Here, in a nutshell, is what's so weird about the NSA scandal. This is Jonah Goldberg responding to my post on the Rasmussen Poll (Italics his):
Klein offers what he says is a better poll question: "Do you believe the NSA should be able to listen in on your phone calls and read your e-mails without oversight, probable cause, or a warrant?"
I can see his point. But surely there's plenty of bias built into this question, too. No one is talking about tapping run-of-the-mill phone conversations. Suggesting otherwise in a poll comes pretty close to push-polling.
Wouldn't a more fair question be: "Do you believe the NSA should be able to listen in on your phone calls and read your e-mails without oversight or a warrant if you are communicating with known al Qaeda associates in Pakistan, Afghanistan, Europe or the Middle East?"
Phrased that way, I'm with Goldberg. The only problem is that I have no reason to believe his question comports with reality. How do I know the NSA is only tapping conversations including al Qaeda associates? Because the president tells me it's so? There is, after all, absolutely no agency independent of the White House exerting even cursory oversight in this process. The FISA courts were abandoned because something Bush was doing prompted the legendarily lax agency to start rejecting and amending warrants. And yet, with absolutely no independent assurance, I'm supposed to simply trust that the net isn't being incompetently, mendaciously, or accidentally widened? Why?

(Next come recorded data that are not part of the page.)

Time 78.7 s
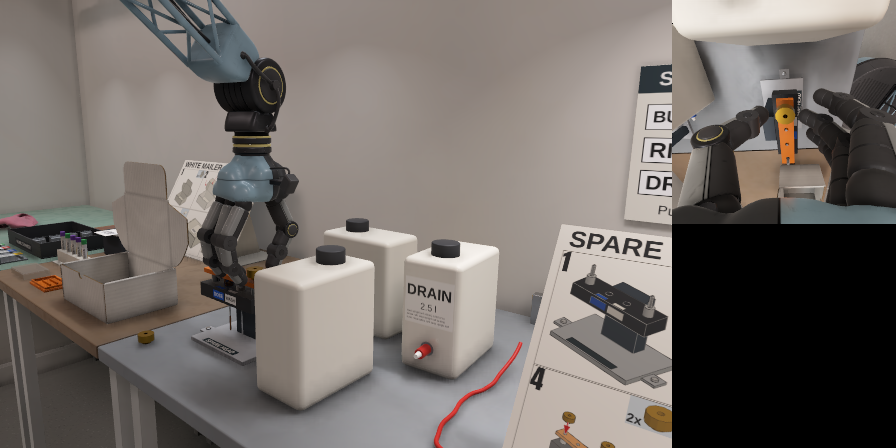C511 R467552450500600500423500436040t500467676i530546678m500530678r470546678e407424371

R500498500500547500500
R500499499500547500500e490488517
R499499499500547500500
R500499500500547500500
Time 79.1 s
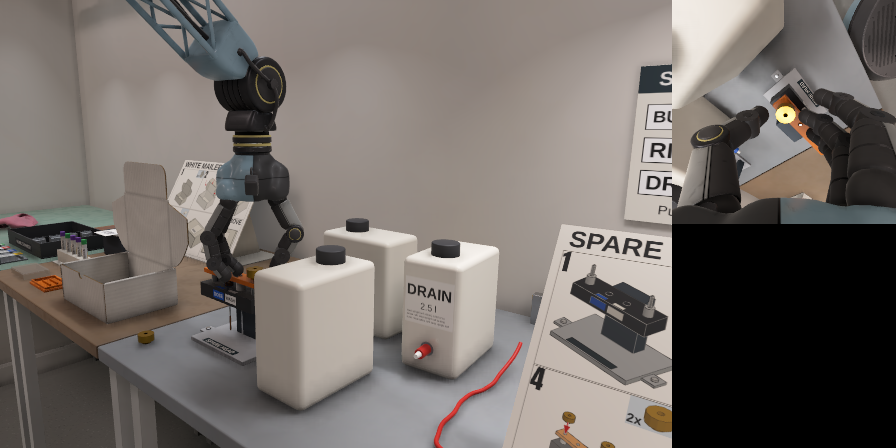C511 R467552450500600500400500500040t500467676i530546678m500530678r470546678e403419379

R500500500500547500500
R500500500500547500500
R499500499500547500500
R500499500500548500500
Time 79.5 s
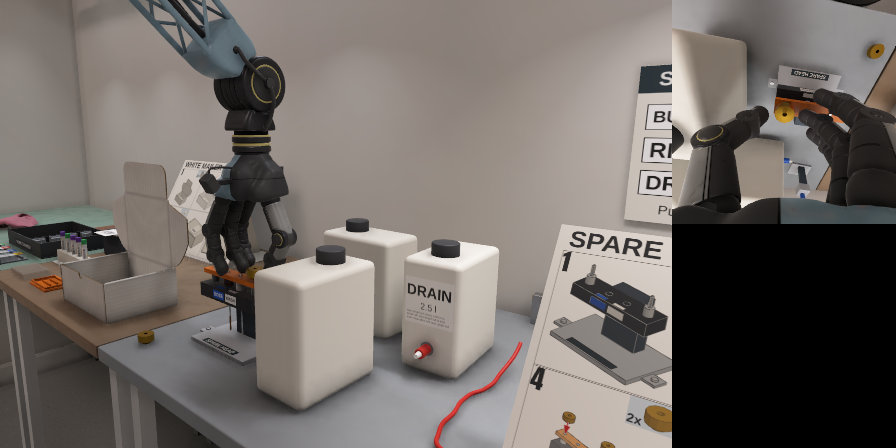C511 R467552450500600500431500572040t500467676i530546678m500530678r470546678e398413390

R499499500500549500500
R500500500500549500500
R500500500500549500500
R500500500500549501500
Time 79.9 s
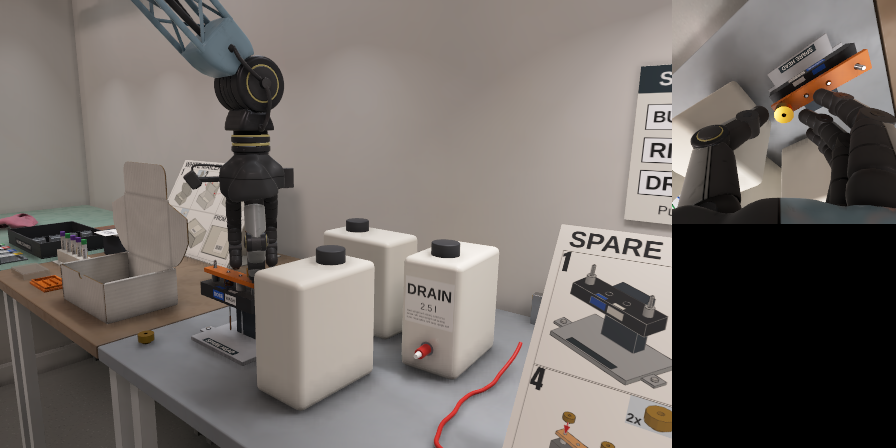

Blindly trusting a politician's good intentions and a bureaucracy's sound judgment hasn't historically proven the best of ideas. And Goldberg knows that. He's a leading advocate of a political philosophy that takes, as one of its tenets, a reflexive mistrust of government. And yet here he'll throw it all the way because a second set of classified but independent eyes is too much red tape on the executive? The position isn't logical. Goldberg, I assume, is simply taking his own advice and playing the role of partisan. But while partisanship is good, blind partisanship when there's no empowered counterforce is dangerous. If partisans don't possess near equal power yet all remain in their roles as apparatchiks, the whole system breaks down. And that's what's happening here. Jonah and I agree that the NSA should wiretap anyone and everyone chatting with known al Qaeda associates. What I can't understand is why we don't agree that an independent watchdog agency should be deployed to ensure that the NSA is following and accomplishing that mission.